This is the expected result according to the Array documentation.
If you want to get the values which have multiple occurrences within the array you could something like:
a.uniq.keep_if {|v| a.count(v) > 1}
If Ruby 1.8 is used, keep_if is not available, so you need to use something like:
a.uniq.delete_if {|v| a.count(v) == 1}
(Both methods keep a intact)
If you want to get elements from array which appears more than once you can use following code:
a.delete_if { |x| a.count(x) <= 1 }.uniq
If you want to perform sub operation on two arrays based on elements position you can use following code:
i = 0
a.drop_while { |x| b[i+=1] == x }.uniq
From the documentation
Array Difference—Returns a new array that is a copy of the original array, removing any items that also appear in other_ary. (If you need set-like behavior, see the library class Set.)

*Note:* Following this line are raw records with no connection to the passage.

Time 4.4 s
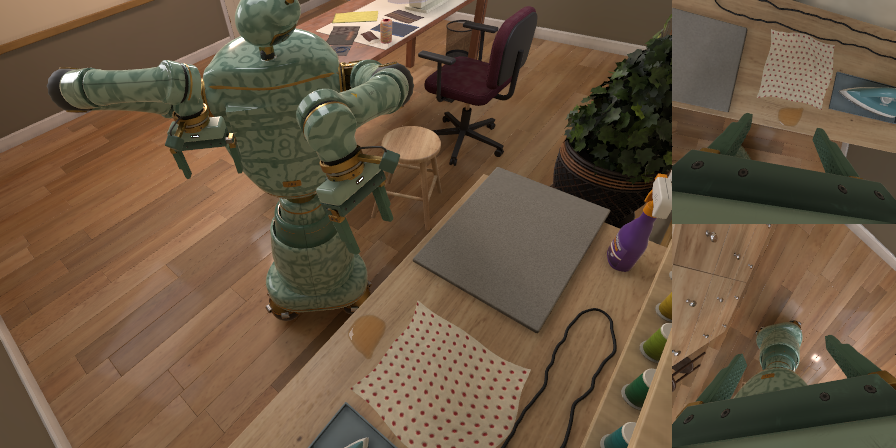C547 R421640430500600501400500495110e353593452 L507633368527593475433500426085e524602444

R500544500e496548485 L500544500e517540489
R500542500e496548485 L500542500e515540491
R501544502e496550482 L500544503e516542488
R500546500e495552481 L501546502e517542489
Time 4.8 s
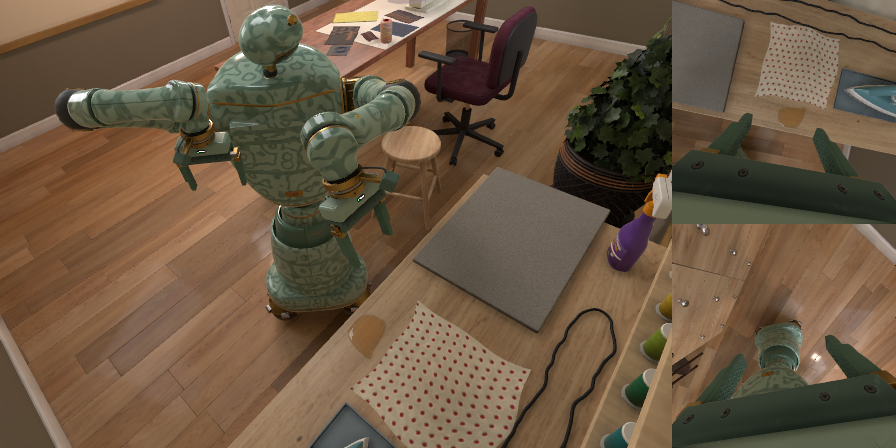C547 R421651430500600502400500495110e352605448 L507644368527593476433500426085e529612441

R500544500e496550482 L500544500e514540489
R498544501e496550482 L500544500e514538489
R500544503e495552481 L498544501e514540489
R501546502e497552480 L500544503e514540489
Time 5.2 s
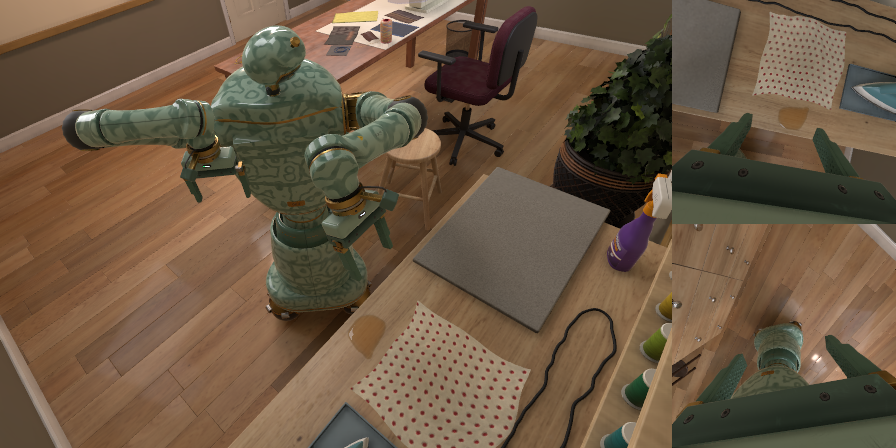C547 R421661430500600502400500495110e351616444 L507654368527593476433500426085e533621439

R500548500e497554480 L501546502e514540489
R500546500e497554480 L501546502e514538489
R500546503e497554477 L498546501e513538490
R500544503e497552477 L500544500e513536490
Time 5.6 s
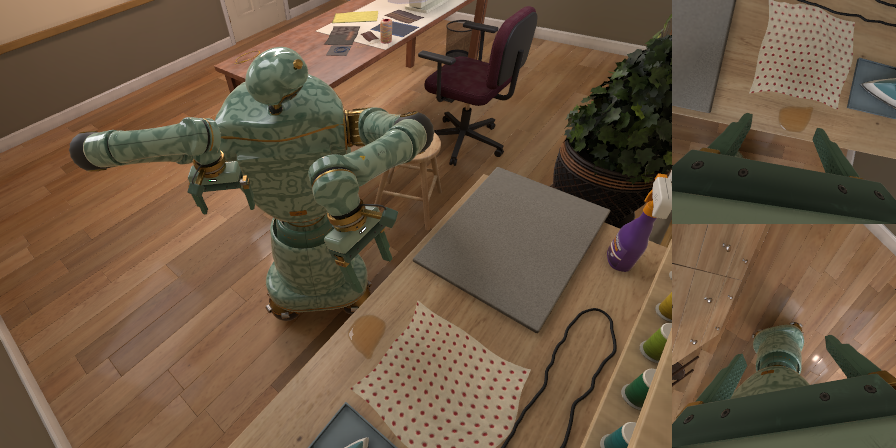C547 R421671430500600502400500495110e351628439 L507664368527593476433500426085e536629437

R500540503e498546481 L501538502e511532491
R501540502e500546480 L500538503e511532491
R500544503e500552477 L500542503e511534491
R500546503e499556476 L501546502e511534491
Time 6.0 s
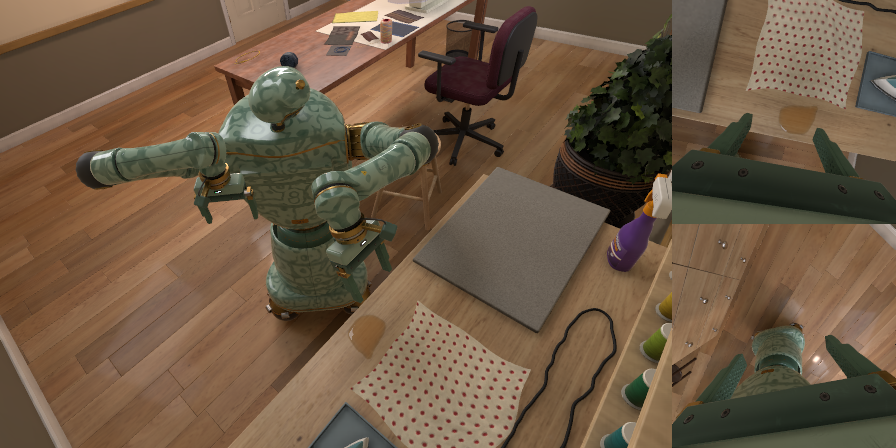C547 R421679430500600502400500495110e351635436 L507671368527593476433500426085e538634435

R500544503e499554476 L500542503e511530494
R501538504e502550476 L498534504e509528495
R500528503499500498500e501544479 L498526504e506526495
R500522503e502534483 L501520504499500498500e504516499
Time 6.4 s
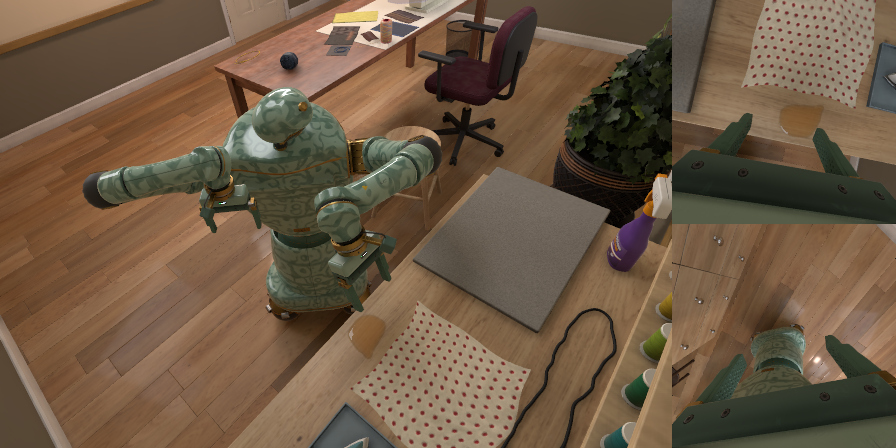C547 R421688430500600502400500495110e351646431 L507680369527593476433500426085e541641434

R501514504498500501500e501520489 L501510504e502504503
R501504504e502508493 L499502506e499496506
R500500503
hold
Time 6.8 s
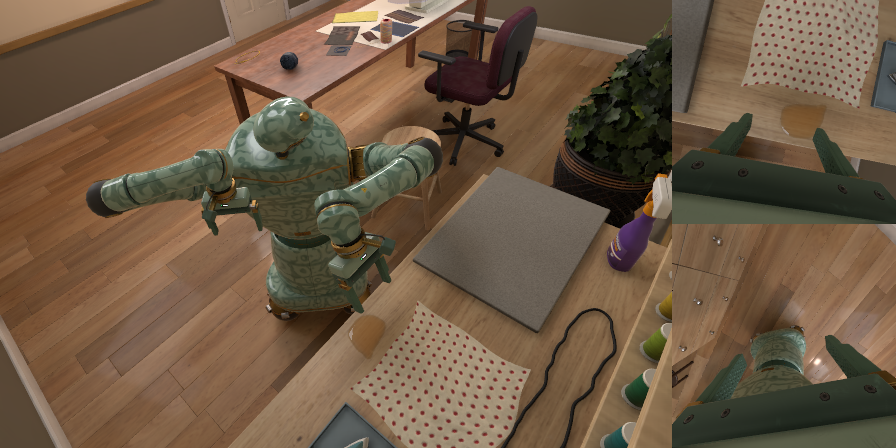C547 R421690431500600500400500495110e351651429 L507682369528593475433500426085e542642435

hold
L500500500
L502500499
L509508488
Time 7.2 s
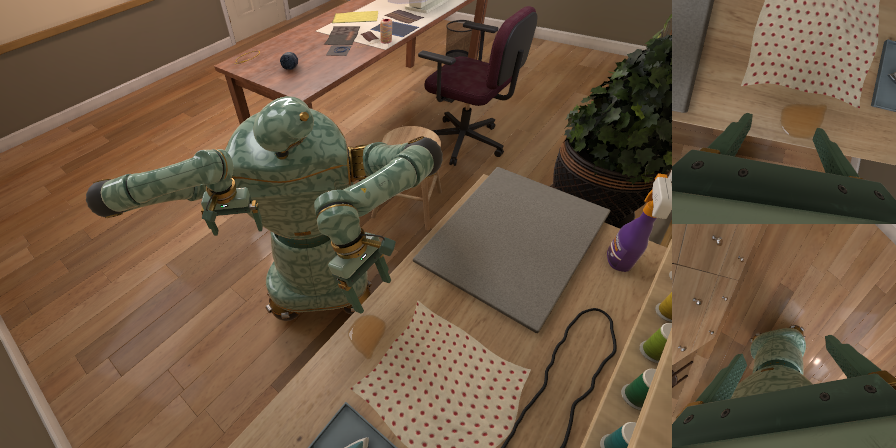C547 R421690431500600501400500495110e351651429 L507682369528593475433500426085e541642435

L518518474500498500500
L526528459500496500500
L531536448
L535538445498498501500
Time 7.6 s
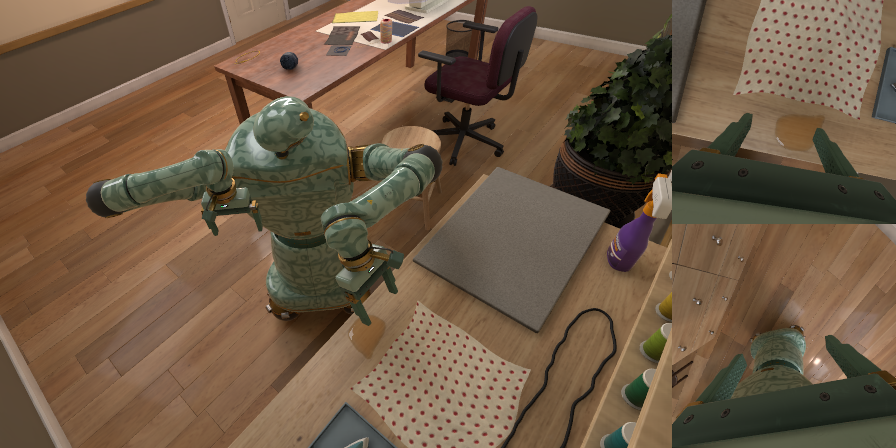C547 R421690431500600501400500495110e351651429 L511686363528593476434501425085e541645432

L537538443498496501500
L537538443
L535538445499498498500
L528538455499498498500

You are looking for all duplicates or the opposite of uniq? Maybe this link will help: Identify duplicates in an array
Looks like you are trying to find elements that have duplicates. Here are several ways, pick the one you like:
a.select { |x| a.count(x) > 1 }.uniq
a.sort.each_cons(2).map { |x,y| x if x == y }.compact
a.group_by{|x|x}.values.select{|k|k.size>1}.map(&:first)